Calling it climate change is like calling an invading army ‘unwelcome guests’. And guess what? Climate breakdown does not care if you are catholic, protestant or a dissenter (or a collapsed catholic, vegan and recovering politician in my own case). This place is the only part of Europe without specific legislation and targets to address the existential crisis (and opportunity) that is the planetary emergency.

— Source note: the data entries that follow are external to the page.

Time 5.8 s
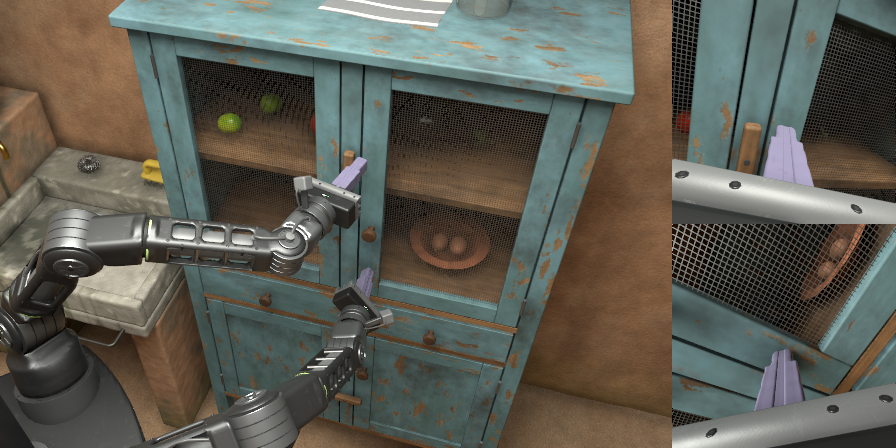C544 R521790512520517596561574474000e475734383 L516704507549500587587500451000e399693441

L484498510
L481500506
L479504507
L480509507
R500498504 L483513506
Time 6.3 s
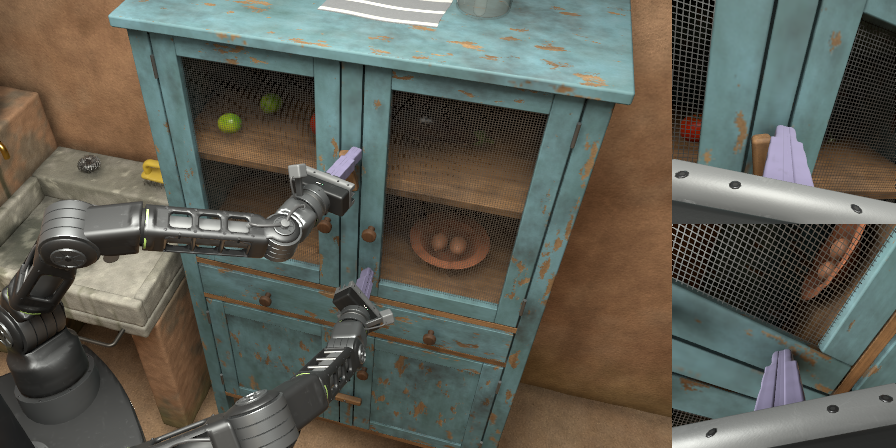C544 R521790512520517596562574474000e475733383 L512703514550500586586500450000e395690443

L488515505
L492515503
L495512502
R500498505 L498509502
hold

So it’s great to see a Climate Change bill being laid before the Assembly, as is the almost 50% of electricity in NI produced by renewable energy (my new summary of Minister Mallon – great on cycle lanes, less good on on-shore wind…), and the recent report from the Belfast Climate Commission (full disclosure, I am co-chair) which shows that the single most effective way to reduce the city’s greenhouse gas emission would be through insulating domestic homes.
Retrofitting domestic homes would tackle the scandal that is fuel poverty in Northern Ireland (Department for Communities estimates that 42% of households are in fuel poverty, that is spending more than 10% of their income just to stay warm), provide employment locally, increase the disposal income of people, improve their health and wellbeing …. And as a ‘Brucy bonus’ reduce our dependence on fossil fuels and help us decarbonise the city to reach net zero emissions by 2045 (as laid out in the NI Climate Change Bill). So what’s not to like? What is not every politician in Belfast and all political parties all over this? The good book says ‘without vision the people perish’, but as my father says about the current pandemic ‘it’s only when the tide goes out you know who’s naked’. The pandemic has revealed significance weakness in our BC (before Covid) economic model … let’s NOT ‘return to normal’… rather let us ‘bounce forwards’ not back in ‘building back better’ by demanding a green jobs not ‘growth and competitiveness’ focused recovery for Norn Iron. Wind turbines not Tribeca please …
We have now reached a stage where serious debate is given to Elon Musk’s dreams of colonising Mars, but where someone proposing that we need to transition beyond neoliberal capitalism and liberal democracy are viewed as utopian or misguided, dangerous or ‘politically immature’. More worryingly we have reached a stage where our young people, perhaps most clearly evident in those involved in the Youth Strike for Climate movement, can now more readily imagine the end of the world rather than the end of capitalism. The climate anxiety and apocalypticism experienced and felt by these young people, who do not have a vote though they do thankfully a voice outside electoral politics, should bring shame on our generation.


We live in turbulent times. The UK is not simply exiting the EU, but we as a species are leaving the climatic stability of the ‘1,000 years of grace’ of the geological era known as the Holocene, for the dynamically unstable ‘Anthropocene’. At the same time, turbulence is needed to reimagine economics. Dissent, disagreement and discord should be encouraged. There are at least three reasons for this. Firstly, any ‘just transition’ to a post-carbon, post-capitalist society will produce ‘winners and losers’, thus necessitating conflict transformation processes within any sustainability transformative process. As such, disagreement needs to be included in any process not marginalised or suppressed, as part of effective and democratically legitimacy problem solving.
Secondly, within our thinking about economics and the policy prescriptions that follow from that thinking, more than ever we need pluralism and challenges to the dominance of neoclassical economics. Revealing the ideological assumptions underpinning mainstream economics (there is no ideology-free conceptualisation of economics), opens up a long overdue opportunity for debate and discussion between different forms of political economy. We live in democracies after all where we have differences in how the state should operate, so why should it be any different in respect of the economy? The pandemic as befits a major crisis has made once marginal proposals possible and worthy of serious debate, whether university basic income, a jobs guarantee, nationalisation of parts of the economy or rethinking state finances as suggested by modern monetary theory. We need to maintain and defend this space against the calls for a ‘return to normal’ of the dominance of neoclassical business as usual. Normal was the problem.
Finally, the oppositional, non-conformist and sometimes outright confrontational character of such non-state actors contain the energy and insight for improvement and societal progress. As George Bernard Shaw astutely commented (and we will forgive him the sexism of his time), ‘The reasonable man adapts himself to the world: the unreasonable one persists in trying to adapt the world to himself. Therefore all progress depends on the unreasonable man’. Perhaps, just perhaps, with ‘our house on fire’ (Greta Thunberg) it might be time for us to be ‘unreasonable’ and do what is necessary?

People, place, planet and peace … lets give these ‘p’s a chance eh?
At this time let’s all be kind to one another.